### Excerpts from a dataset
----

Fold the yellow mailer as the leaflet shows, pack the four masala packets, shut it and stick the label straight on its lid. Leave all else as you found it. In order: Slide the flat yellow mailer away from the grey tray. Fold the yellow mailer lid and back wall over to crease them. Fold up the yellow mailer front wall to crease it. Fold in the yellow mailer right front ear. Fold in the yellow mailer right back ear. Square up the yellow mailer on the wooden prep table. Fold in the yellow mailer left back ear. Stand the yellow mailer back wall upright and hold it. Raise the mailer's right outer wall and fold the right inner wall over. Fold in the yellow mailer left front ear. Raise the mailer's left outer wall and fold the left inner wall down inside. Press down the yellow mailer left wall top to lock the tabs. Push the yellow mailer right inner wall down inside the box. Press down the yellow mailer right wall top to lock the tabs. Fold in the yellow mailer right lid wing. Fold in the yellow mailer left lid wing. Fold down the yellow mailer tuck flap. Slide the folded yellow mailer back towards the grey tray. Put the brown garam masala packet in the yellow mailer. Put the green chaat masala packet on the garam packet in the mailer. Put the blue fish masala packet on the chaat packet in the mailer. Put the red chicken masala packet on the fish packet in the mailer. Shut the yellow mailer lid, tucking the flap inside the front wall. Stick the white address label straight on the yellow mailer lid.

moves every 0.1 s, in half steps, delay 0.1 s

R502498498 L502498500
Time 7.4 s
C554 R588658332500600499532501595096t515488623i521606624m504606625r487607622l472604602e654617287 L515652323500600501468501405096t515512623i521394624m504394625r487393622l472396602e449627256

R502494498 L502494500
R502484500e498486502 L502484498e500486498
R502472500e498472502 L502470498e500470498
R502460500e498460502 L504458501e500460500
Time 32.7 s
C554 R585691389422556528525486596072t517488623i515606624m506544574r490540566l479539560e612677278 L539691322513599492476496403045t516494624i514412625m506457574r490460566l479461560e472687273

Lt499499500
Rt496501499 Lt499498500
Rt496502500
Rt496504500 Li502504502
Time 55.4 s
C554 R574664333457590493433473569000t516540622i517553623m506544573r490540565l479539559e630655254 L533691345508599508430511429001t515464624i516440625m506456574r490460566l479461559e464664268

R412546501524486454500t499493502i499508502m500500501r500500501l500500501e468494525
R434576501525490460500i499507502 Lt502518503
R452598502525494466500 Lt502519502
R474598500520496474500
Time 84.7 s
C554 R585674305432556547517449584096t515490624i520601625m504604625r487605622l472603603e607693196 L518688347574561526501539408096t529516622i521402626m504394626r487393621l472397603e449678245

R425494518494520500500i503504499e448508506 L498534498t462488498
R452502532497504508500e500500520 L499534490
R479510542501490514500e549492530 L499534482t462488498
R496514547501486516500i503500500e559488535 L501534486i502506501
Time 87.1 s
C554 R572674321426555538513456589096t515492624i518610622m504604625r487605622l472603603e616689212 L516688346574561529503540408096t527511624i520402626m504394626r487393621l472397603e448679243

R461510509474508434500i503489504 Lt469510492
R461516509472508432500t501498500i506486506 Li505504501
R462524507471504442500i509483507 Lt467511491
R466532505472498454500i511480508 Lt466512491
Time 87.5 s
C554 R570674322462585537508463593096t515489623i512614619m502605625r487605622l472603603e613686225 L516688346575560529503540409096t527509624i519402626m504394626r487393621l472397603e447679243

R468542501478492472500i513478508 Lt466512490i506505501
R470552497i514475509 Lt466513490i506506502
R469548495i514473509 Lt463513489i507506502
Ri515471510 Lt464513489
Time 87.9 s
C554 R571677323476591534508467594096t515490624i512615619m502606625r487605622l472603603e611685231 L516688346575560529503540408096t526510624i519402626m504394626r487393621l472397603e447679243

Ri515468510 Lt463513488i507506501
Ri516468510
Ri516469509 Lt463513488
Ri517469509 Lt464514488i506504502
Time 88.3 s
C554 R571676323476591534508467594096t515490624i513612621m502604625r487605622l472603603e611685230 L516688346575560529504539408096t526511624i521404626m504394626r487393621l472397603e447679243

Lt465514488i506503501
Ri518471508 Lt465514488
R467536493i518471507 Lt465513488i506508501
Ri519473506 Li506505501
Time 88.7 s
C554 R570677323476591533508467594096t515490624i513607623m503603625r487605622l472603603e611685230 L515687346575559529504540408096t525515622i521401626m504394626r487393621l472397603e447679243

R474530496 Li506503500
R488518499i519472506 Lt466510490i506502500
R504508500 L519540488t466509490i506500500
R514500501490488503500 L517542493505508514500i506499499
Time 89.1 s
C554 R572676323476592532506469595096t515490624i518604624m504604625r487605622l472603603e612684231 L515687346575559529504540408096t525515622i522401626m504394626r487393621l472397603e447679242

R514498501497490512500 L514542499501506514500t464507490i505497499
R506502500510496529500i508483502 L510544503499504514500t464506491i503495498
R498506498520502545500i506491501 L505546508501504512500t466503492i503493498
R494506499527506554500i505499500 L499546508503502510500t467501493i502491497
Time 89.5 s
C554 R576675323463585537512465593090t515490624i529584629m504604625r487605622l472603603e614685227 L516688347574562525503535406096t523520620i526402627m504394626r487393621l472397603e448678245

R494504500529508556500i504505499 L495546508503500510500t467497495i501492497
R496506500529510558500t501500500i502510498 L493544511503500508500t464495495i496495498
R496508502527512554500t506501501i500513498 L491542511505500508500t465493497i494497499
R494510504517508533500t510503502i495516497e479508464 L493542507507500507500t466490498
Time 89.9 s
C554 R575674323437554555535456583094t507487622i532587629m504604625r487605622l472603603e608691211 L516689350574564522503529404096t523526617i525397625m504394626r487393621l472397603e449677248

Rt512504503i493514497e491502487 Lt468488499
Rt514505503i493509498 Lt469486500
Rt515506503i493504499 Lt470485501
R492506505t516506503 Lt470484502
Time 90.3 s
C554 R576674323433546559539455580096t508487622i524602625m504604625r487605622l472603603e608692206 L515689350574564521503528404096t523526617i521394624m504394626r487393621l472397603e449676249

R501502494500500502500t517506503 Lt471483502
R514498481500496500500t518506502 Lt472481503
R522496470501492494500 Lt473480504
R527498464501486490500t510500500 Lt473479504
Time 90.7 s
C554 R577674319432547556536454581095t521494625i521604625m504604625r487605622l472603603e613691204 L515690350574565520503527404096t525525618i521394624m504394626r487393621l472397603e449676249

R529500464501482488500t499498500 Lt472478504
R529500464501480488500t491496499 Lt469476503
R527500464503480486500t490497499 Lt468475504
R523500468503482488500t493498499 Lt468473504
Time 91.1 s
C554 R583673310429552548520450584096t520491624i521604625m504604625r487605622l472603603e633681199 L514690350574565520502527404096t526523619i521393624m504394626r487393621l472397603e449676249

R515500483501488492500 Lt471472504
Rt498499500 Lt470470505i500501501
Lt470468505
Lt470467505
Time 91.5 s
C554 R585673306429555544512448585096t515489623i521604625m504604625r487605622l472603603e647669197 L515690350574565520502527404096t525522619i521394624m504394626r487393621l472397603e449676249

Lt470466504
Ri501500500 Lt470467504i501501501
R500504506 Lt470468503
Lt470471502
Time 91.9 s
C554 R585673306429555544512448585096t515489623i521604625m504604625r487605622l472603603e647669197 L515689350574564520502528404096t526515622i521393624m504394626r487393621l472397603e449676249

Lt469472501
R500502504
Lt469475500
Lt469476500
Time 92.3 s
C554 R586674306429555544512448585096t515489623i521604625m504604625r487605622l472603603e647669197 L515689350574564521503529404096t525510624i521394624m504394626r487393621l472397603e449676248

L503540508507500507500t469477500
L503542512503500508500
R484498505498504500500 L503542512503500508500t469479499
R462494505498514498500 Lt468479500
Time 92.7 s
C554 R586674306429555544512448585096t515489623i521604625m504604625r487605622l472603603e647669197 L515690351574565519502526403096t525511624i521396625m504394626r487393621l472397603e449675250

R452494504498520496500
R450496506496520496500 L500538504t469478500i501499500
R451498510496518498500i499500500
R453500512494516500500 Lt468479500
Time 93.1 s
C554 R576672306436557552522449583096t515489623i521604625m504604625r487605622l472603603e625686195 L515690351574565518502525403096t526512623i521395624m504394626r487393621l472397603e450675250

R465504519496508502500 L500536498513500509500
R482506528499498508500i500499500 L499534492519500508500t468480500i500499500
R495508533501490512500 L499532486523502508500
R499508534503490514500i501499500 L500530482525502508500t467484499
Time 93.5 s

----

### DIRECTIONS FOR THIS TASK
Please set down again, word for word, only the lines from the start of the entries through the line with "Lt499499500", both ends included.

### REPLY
Fold the yellow mailer as the leaflet shows, pack the four masala packets, shut it and stick the label straight on its lid. Leave all else as you found it. In order: Slide the flat yellow mailer away from the grey tray. Fold the yellow mailer lid and back wall over to crease them. Fold up the yellow mailer front wall to crease it. Fold in the yellow mailer right front ear. Fold in the yellow mailer right back ear. Square up the yellow mailer on the wooden prep table. Fold in the yellow mailer left back ear. Stand the yellow mailer back wall upright and hold it. Raise the mailer's right outer wall and fold the right inner wall over. Fold in the yellow mailer left front ear. Raise the mailer's left outer wall and fold the left inner wall down inside. Press down the yellow mailer left wall top to lock the tabs. Push the yellow mailer right inner wall down inside the box. Press down the yellow mailer right wall top to lock the tabs. Fold in the yellow mailer right lid wing. Fold in the yellow mailer left lid wing. Fold down the yellow mailer tuck flap. Slide the folded yellow mailer back towards the grey tray. Put the brown garam masala packet in the yellow mailer. Put the green chaat masala packet on the garam packet in the mailer. Put the blue fish masala packet on the chaat packet in the mailer. Put the red chicken masala packet on the fish packet in the mailer. Shut the yellow mailer lid, tucking the flap inside the front wall. Stick the white address label straight on the yellow mailer lid.

moves every 0.1 s, in half steps, delay 0.1 s

R502498498 L502498500
Time 7.4 s
C554 R588658332500600499532501595096t515488623i521606624m504606625r487607622l472604602e654617287 L515652323500600501468501405096t515512623i521394624m504394625r487393622l472396602e449627256

R502494498 L502494500
R502484500e498486502 L502484498e500486498
R502472500e498472502 L502470498e500470498
R502460500e498460502 L504458501e500460500
Time 32.7 s
C554 R585691389422556528525486596072t517488623i515606624m506544574r490540566l479539560e612677278 L539691322513599492476496403045t516494624i514412625m506457574r490460566l479461560e472687273

Lt499499500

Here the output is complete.